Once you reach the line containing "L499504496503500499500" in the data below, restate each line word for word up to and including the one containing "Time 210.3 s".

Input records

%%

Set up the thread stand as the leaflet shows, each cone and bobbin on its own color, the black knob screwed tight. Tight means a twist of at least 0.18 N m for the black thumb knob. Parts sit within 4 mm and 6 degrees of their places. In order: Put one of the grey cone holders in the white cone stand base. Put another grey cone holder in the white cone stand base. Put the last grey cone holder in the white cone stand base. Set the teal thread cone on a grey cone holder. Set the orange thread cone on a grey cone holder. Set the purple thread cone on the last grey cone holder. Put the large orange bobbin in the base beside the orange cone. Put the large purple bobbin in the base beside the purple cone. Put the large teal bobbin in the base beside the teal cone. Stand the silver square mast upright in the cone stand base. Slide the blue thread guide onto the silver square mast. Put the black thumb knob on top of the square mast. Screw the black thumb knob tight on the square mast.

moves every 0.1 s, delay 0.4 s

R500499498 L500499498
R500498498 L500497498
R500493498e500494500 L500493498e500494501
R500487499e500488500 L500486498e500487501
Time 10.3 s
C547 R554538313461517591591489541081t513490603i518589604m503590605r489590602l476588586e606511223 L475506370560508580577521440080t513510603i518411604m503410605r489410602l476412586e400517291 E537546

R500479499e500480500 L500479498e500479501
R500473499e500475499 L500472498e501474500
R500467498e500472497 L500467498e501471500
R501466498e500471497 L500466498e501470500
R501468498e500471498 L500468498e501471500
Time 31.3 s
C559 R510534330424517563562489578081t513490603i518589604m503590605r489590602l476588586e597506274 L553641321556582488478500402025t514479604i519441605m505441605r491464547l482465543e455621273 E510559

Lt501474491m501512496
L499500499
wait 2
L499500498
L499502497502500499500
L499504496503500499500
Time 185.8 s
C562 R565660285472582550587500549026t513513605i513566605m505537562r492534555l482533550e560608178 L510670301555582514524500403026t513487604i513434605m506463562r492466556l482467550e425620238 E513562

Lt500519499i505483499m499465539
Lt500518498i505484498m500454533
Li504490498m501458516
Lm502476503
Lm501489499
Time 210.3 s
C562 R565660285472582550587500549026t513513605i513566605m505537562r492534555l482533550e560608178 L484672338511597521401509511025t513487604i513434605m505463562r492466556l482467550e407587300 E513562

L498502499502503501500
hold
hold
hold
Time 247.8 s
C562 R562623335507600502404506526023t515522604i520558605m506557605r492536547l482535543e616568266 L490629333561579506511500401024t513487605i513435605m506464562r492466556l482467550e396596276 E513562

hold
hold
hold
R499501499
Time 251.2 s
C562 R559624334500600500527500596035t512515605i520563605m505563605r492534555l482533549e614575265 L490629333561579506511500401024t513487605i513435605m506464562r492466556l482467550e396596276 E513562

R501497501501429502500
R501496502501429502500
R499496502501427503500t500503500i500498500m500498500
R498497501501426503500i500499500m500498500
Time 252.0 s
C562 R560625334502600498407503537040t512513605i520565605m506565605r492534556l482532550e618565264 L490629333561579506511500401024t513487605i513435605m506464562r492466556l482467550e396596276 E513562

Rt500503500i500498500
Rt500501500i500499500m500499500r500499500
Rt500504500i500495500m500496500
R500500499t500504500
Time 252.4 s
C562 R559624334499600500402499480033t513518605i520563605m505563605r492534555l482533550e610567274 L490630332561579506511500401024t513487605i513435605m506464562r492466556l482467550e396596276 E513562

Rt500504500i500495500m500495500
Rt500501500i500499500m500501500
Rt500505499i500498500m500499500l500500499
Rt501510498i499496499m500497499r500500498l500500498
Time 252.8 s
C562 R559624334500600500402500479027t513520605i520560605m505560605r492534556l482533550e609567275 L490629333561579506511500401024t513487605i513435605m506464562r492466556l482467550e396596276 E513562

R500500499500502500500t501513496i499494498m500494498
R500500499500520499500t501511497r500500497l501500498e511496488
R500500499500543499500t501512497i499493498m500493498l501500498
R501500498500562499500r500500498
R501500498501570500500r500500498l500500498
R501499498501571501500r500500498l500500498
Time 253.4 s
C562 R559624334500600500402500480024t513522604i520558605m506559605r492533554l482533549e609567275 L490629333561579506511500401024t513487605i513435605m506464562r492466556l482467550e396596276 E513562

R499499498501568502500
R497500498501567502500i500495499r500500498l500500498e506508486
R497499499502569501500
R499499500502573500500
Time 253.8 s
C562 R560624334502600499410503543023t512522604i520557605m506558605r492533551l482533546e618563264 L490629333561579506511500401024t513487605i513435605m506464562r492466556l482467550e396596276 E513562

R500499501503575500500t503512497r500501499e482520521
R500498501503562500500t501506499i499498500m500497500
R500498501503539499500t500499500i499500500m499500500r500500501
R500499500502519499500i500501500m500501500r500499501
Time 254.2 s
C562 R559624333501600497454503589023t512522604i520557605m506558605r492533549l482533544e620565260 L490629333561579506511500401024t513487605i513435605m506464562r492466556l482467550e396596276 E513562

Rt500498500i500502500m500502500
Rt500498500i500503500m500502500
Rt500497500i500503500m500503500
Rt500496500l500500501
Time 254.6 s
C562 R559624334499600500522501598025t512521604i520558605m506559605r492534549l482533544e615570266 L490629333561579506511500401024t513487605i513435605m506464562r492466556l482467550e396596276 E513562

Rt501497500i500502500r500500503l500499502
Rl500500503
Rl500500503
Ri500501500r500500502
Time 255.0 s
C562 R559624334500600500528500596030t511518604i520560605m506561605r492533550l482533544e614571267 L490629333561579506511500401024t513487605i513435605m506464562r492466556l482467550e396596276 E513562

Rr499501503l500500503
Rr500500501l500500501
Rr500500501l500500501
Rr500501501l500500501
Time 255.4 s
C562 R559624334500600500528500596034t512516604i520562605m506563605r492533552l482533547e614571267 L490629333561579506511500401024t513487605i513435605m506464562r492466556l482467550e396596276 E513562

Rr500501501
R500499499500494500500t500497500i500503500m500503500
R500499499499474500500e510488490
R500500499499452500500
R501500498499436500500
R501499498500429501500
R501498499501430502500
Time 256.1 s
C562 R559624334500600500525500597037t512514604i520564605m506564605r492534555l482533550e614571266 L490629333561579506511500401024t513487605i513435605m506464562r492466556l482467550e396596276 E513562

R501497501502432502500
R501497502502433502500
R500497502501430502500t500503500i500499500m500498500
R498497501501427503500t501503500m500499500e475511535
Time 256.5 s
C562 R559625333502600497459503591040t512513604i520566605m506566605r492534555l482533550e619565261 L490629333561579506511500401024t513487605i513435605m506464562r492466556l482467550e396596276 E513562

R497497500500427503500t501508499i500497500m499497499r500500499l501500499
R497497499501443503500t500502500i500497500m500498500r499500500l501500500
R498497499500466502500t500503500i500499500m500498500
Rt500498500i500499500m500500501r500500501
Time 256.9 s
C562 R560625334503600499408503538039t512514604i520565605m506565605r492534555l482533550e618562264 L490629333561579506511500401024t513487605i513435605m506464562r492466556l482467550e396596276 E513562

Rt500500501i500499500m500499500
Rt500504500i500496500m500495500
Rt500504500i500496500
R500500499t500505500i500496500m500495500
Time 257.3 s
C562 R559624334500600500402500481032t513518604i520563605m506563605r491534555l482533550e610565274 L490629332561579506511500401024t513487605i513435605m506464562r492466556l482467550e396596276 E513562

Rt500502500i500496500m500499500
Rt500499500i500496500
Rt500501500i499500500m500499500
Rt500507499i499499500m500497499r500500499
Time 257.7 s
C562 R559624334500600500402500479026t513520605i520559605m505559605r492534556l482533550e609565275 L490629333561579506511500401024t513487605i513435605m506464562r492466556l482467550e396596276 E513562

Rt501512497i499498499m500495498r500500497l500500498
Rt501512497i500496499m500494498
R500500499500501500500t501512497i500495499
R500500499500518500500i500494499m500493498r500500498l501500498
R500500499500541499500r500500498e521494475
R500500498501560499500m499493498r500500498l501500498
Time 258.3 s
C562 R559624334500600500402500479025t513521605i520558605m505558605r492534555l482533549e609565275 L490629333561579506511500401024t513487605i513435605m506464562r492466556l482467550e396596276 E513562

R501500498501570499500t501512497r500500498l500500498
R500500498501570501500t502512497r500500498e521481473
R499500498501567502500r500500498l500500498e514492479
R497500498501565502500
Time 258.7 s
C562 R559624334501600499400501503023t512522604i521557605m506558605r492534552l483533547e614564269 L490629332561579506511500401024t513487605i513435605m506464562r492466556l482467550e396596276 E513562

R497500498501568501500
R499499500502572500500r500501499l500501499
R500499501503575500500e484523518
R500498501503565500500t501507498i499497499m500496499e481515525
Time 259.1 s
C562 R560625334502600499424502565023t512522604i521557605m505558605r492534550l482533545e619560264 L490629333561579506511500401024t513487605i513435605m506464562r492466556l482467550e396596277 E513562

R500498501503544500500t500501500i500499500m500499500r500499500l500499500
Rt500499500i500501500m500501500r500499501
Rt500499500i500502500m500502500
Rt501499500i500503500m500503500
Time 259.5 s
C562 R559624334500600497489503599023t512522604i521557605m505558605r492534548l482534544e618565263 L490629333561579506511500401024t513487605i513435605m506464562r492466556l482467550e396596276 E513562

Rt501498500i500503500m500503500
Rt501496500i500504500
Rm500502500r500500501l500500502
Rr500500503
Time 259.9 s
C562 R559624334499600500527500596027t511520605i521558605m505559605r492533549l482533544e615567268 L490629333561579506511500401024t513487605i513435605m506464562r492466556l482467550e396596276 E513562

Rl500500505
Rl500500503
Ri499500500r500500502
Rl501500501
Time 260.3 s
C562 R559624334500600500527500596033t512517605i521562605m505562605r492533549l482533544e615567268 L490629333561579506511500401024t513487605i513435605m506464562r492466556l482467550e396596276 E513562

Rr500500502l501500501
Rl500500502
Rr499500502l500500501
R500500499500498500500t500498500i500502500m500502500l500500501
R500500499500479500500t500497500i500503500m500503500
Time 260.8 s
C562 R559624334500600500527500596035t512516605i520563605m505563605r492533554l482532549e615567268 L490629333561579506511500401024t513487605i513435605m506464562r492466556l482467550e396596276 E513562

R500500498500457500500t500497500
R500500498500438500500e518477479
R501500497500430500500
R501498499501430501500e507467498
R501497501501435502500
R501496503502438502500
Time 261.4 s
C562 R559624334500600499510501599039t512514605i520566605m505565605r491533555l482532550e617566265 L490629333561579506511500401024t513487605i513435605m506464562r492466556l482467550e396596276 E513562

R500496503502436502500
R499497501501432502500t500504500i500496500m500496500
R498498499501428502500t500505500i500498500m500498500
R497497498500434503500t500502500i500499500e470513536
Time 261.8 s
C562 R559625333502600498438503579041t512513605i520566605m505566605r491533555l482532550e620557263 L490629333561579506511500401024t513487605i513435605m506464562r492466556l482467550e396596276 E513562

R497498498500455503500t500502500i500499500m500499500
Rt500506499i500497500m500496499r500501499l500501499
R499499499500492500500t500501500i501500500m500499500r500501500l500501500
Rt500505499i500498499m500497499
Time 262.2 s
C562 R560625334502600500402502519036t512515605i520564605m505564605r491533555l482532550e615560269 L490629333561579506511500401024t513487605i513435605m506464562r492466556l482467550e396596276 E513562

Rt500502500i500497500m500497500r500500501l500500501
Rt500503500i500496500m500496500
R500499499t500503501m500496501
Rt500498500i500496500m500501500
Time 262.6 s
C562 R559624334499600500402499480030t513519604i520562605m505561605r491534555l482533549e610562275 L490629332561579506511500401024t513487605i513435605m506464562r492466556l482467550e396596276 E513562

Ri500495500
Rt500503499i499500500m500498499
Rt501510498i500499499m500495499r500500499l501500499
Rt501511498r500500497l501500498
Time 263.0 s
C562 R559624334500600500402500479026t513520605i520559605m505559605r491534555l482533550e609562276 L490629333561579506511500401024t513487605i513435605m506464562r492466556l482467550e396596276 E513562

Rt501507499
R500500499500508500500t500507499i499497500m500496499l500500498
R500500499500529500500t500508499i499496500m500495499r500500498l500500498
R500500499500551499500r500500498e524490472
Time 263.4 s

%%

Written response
L499504496503500499500
Time 185.8 s
C562 R565660285472582550587500549026t513513605i513566605m505537562r492534555l482533550e560608178 L510670301555582514524500403026t513487604i513434605m506463562r492466556l482467550e425620238 E513562

Lt500519499i505483499m499465539
Lt500518498i505484498m500454533
Li504490498m501458516
Lm502476503
Lm501489499
Time 210.3 s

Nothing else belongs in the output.